Herzegovina eBook

This eBook from the Gutenberg Project consists of approximately 227 pages of information about Herzegovina.

Herzegovina eBook

This eBook from the Gutenberg Project consists of approximately 227 pages of information about Herzegovina.

After a few days’ stay at Travnik my medical adviser began, I fancy, to despair of my case; and on the same principle as doctors elsewhere recommend Madeira to hopeless cases of consumption, he advised me to continue my journey to Bosna Serai.  The difficulty was to reach that place.  Here, however, the Kaimakan came to my help, and volunteered to let out on hire an hospital-cart belonging to the artillery.  I accepted his offer, and after a few days’ stay at Travnik set forward on my journey to Bosna Serai.  The carriage was a species of Indian dak ghari, with side doors, but without a box-seat; it was drawn by artillery horses, ridden by two drivers, while a sergeant and gunner did escort duty.  Fortunately the vehicle had springs, which must have suffered considerably from the jolting which it underwent, although we only proceeded at a foot’s pace.

After three days’ journey we reached Bosna Serai, where I was most kindly received by Mr. Z., the acting British Consul, and by M.M., the French Consul, with whom I stayed during the three weeks that I was confined to my room by illness.

Bosna Serai, or Serayevo, is probably the most European of all the large towns of Turkey in Europe.  It is not in the extent of the commerce which prevails, nor in the civilisation of its inhabitants, that this pre-eminence shows itself; but in the cleanly and regular appearance of its houses and streets, the condition of which last would do credit to many a Frankish town.  This happy state of things is mainly attributable to the energy and liberality of the present governor of Bosnia, Osman Pacha, who, notwithstanding his advanced years, has evinced the greatest desire to promote the welfare of the people under his charge.  In the nine months of his rule which had preceded my visit, he had constructed no less than ninety miles of road, repaired the five bridges which span the river within the limits of the town, and introduced other reforms which do him honour, and have procured for him the gratitude and goodwill of all classes of his people.  The system which he has introduced for the construction of roads is at once effective and simple.  By himself making a small portion of road near the capital, he succeeded in demonstrating to the country people the advantages which would result from the increased facility of traffic.  By degrees this feeling spread itself over the province, and the villagers apply themselves, as soon as the crops are sown, to making new portions of road, which they are further bound to keep in repair.  This is obviously the first and most indispensable step in the developement of the resources of the country.  It would be well for the Sultan were he possessed of a few more employes as energetic, able, and honest as Osman Pacha.

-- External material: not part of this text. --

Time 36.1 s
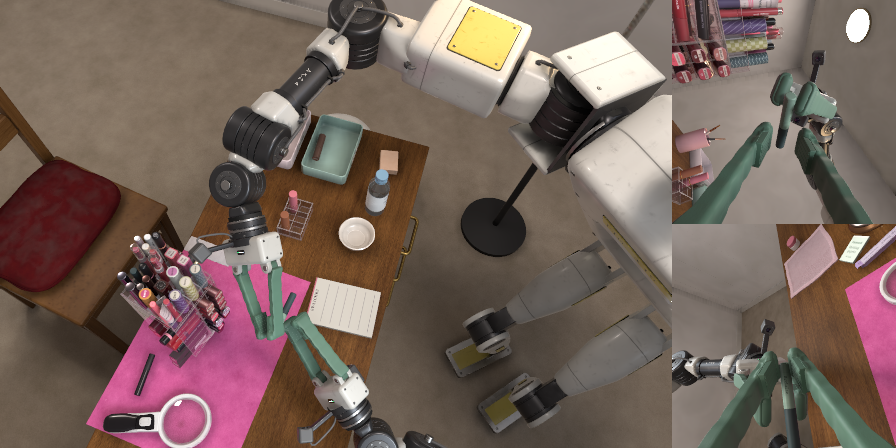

I regretted that the rapidity of his movements prevented my taking leave of him and his intelligent secretary.  But, a few nights before my departure, an express arrived bringing intelligence of a rising in Turkish Croatia, near Banialuka.  The news arrived at 9 P.M., and the energetic Pacha was on the road to the scene of the disturbance by 6 A.M. the following morning.  The emeute proved trifling; not being, as was at first reported, a Christian insurrection, but a mere ebullition of feeling on the part of the Mussulmans of that district, who are the most poverty-stricken of all the inhabitants of the province.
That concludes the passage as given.